Фрейд, разумеется, выдвигает свое объяснение природы фобии: он связывает ее с попыткой мальчика вытеснить сексуальное влечение к матери, проявляющееся в стремлении находиться с ней в постели, в потребности в ее ласке и, наконец, в эдиповом комплексе – стремлении тем или иным путем устранить отца, остаться с матерью вдвоем.

«Он действительно маленький Эдип, который хотел бы устранить отца, чтобы остаться самому с красивой матерью, спать с ней. Это желание появилось во время летнего пребывания в деревне, когда перемены, связанные с присутствием или отсутствием отца, указали ему на условия, от которых зависела желаемая интимность с матерью. Тогда, летом, он удовольствовался желанием, чтобы отец уехал. К этому желанию позже присоединился страх быть укушенным белой лошадью, – благодаря случайному впечатлению, полученному при отъезде другого отца.
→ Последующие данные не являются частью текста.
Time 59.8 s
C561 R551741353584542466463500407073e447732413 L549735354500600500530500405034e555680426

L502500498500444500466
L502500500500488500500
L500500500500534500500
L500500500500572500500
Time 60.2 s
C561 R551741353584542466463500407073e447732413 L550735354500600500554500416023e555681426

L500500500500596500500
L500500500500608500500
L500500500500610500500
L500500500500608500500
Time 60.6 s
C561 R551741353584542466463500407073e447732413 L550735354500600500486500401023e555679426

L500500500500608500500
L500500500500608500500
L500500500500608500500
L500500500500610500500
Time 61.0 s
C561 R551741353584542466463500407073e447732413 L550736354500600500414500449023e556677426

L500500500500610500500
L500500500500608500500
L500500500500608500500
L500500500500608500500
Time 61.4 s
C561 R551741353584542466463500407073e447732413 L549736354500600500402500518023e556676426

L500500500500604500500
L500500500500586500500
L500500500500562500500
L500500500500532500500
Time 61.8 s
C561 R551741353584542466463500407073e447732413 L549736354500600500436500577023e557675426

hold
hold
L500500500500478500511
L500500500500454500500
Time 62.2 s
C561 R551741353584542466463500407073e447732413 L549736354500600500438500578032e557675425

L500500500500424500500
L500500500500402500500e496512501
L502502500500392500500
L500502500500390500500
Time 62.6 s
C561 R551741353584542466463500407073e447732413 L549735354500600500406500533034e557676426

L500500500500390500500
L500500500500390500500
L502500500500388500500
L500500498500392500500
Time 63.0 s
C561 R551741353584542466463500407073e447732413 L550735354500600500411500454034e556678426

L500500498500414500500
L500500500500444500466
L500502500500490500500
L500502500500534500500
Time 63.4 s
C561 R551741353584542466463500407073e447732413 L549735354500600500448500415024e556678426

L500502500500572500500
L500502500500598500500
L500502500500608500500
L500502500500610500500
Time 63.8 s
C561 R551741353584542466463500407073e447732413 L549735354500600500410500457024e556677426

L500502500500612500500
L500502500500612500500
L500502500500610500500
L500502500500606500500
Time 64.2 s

Позже, вероятно, в Вене, где на отъезд отца больше нельзя было рассчитывать, уже появилось другое содержание: чтобы отец подолгу был в отсутствии, был мертв», – разъясняет Фрейд.

В итоге, благодаря данным Фрейдом советам, родители маленького Ганса ведут с ним откровенные разговоры о природе человеческого тела, объясняют ему, что за его страхом перед лошадьми кроется страх перед большим пенисом, мастурбацией и т. п. – и Ганс «излечивается». Причем, будучи освобожден от своего детского страха, он одновременно избавляется от невроза, который мог бы, развившись на почве вытеснения этого страха, поразить его в будущем.

Заканчивается очерк, разумеется, одой психоанализу и рекомендацией родителям быть как можно более откровенными с детьми в вопросах секса. Рекомендация эта, как известно, была принята к сведению и оказала огромное влияние на последующее развитие дошкольной психологии и педагогики в Европе и США, которое, впрочем, разные исследователи оценивают по‑разному.

Вопрос заключается в том, какова реальная научная ценность содержания и выводов этого очерка.

Повторим: факты, приведенные в нем, интересны, вызывают доверие, и потому он читается любителями подобного рода литературы с увлечением – подобным, скажем, тому же, с каким увлечением читается замечательная книга Корнея Чуковского «От двух до пяти». Но пристрастный читатель наверняка обратит внимание, что, находясь в плену своей сексуальной концепции, и автор, и отец «маленького Ганса» буквально навязывают ему собственные взгляды и мысли.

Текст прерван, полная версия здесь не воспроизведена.